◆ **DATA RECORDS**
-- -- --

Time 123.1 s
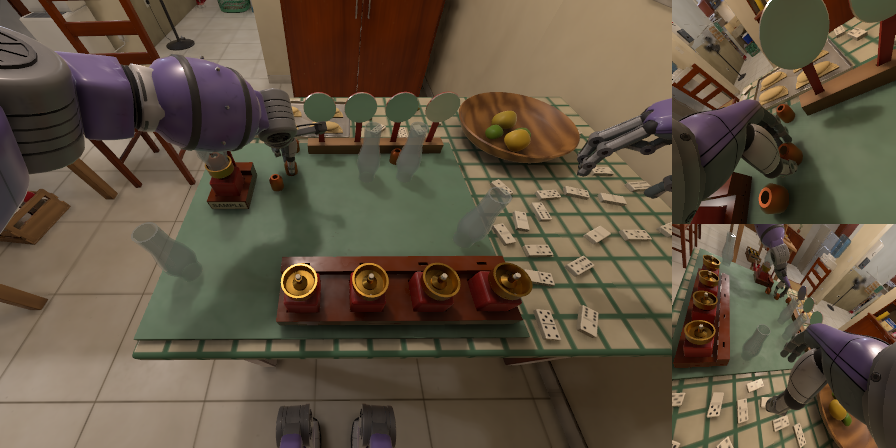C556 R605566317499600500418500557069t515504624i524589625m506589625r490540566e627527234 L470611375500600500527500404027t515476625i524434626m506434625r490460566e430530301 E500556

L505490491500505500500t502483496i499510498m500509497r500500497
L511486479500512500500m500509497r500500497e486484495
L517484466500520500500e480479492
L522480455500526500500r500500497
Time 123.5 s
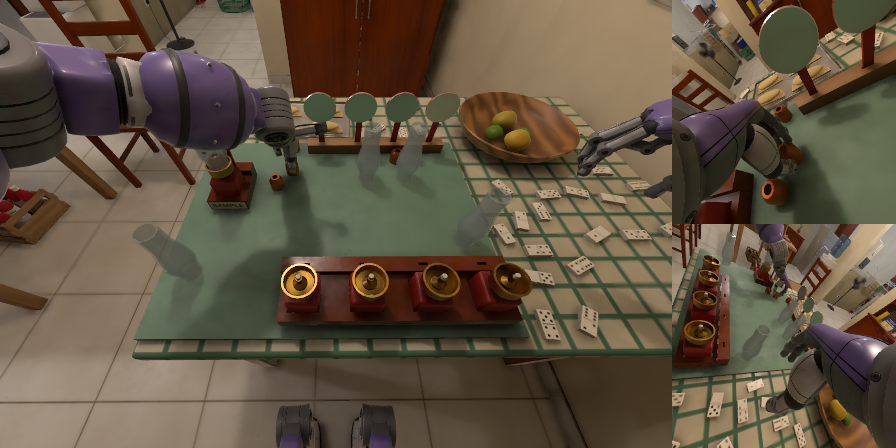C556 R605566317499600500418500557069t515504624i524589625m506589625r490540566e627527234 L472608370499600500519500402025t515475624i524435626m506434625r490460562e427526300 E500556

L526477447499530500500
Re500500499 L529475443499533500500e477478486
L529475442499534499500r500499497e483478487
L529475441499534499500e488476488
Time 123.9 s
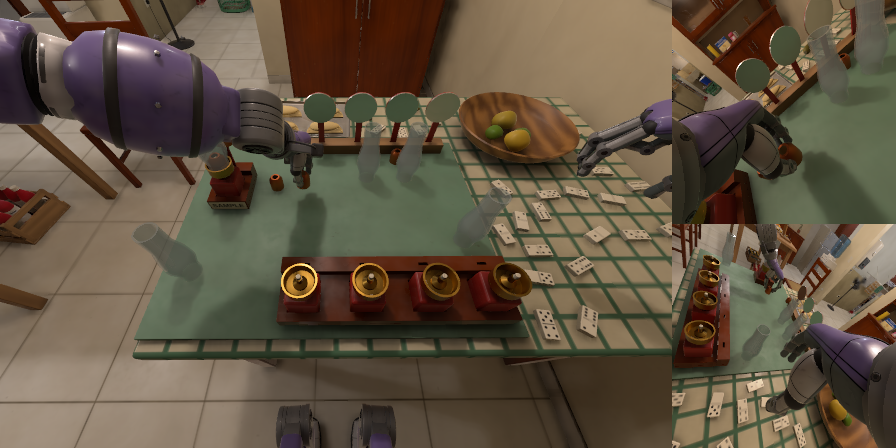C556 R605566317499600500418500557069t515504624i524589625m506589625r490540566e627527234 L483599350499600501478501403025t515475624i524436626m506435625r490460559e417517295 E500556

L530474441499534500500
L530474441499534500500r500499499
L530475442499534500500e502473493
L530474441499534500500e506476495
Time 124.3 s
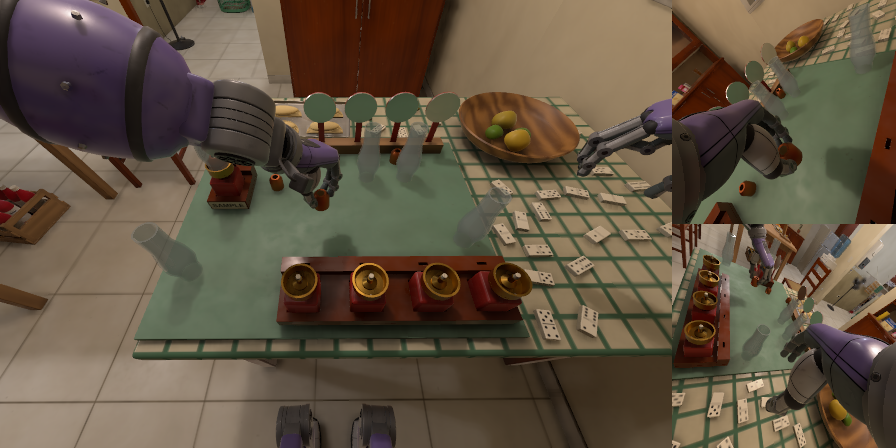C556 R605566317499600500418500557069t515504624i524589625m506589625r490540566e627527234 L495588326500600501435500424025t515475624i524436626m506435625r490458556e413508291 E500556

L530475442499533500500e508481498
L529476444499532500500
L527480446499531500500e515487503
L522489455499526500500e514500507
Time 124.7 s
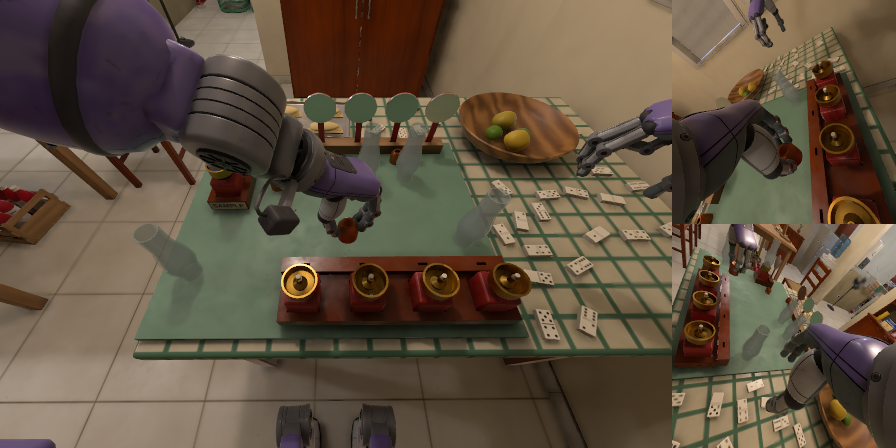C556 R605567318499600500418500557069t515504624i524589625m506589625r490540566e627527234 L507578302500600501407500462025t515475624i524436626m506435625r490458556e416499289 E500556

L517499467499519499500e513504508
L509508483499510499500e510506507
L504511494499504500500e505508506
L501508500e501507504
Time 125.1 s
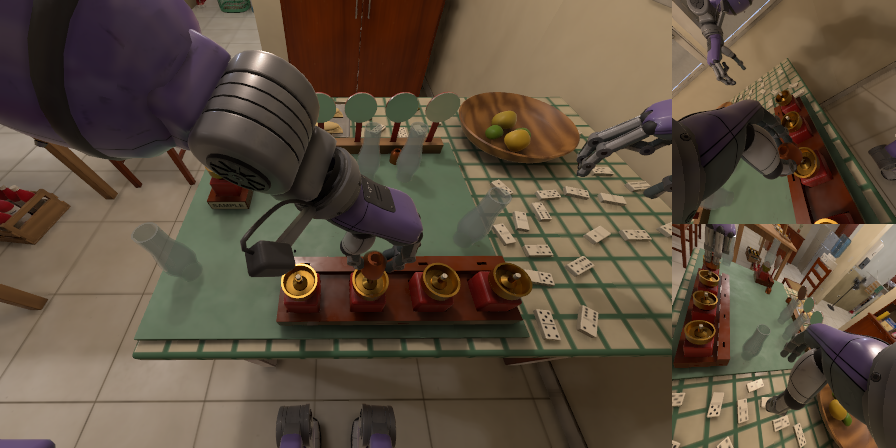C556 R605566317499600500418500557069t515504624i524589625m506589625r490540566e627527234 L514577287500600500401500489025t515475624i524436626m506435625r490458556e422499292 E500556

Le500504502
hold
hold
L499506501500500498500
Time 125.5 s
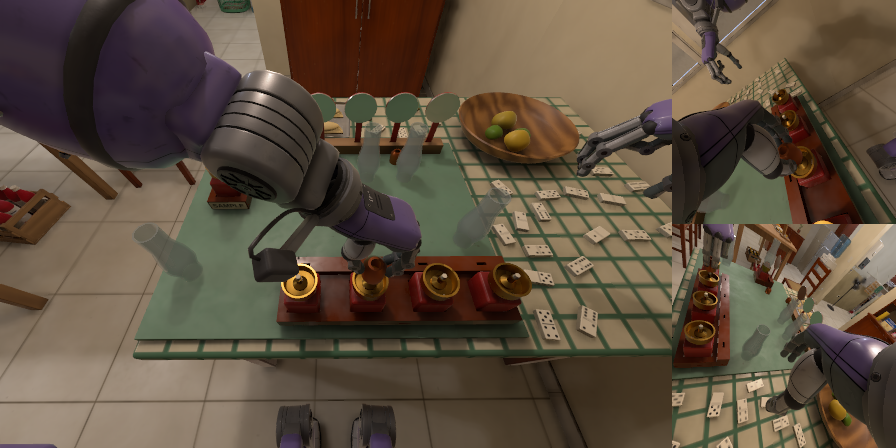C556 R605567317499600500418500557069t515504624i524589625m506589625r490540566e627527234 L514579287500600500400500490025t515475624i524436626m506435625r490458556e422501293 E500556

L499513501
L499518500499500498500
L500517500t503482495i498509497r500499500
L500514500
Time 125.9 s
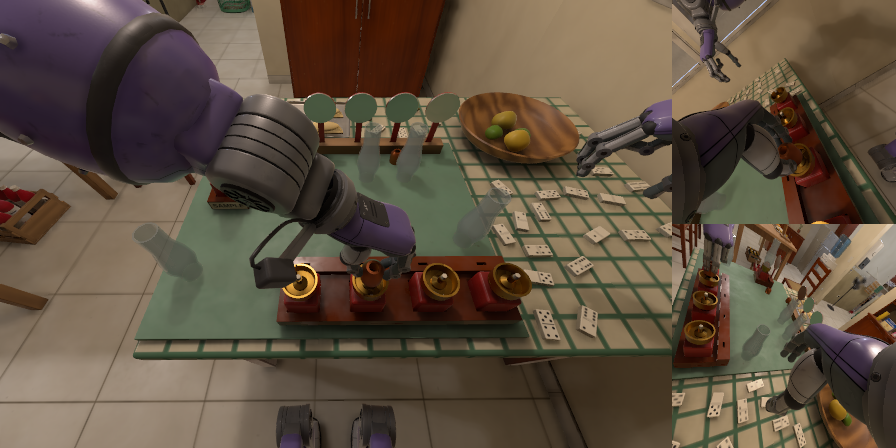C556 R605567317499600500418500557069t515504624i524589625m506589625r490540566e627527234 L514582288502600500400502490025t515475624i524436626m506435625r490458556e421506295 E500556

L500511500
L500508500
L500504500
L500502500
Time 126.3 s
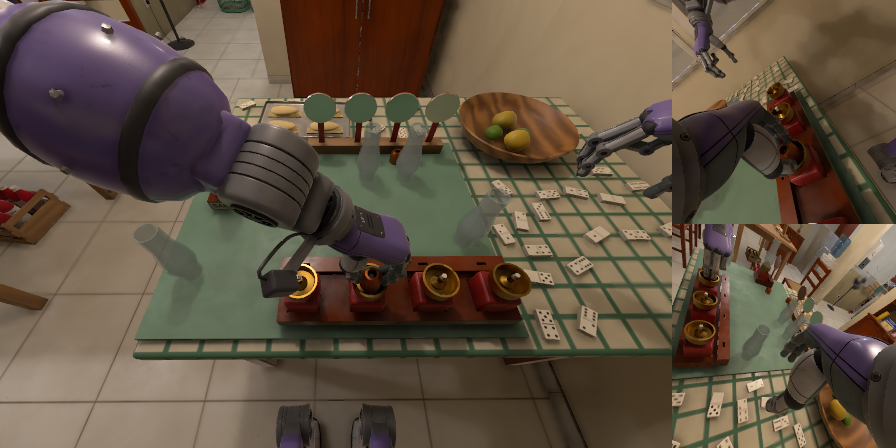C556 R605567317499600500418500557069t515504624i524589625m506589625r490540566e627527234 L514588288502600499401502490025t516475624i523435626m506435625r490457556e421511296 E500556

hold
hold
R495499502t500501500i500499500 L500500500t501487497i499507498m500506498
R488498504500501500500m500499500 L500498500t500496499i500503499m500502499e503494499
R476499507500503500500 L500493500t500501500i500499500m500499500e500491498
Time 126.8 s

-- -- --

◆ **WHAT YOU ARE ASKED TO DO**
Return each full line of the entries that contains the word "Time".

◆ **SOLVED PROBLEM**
Time 123.1 s
Time 123.5 s
Time 123.9 s
Time 124.3 s
Time 124.7 s
Time 125.1 s
Time 125.5 s
Time 125.9 s
Time 126.3 s
Time 126.8 s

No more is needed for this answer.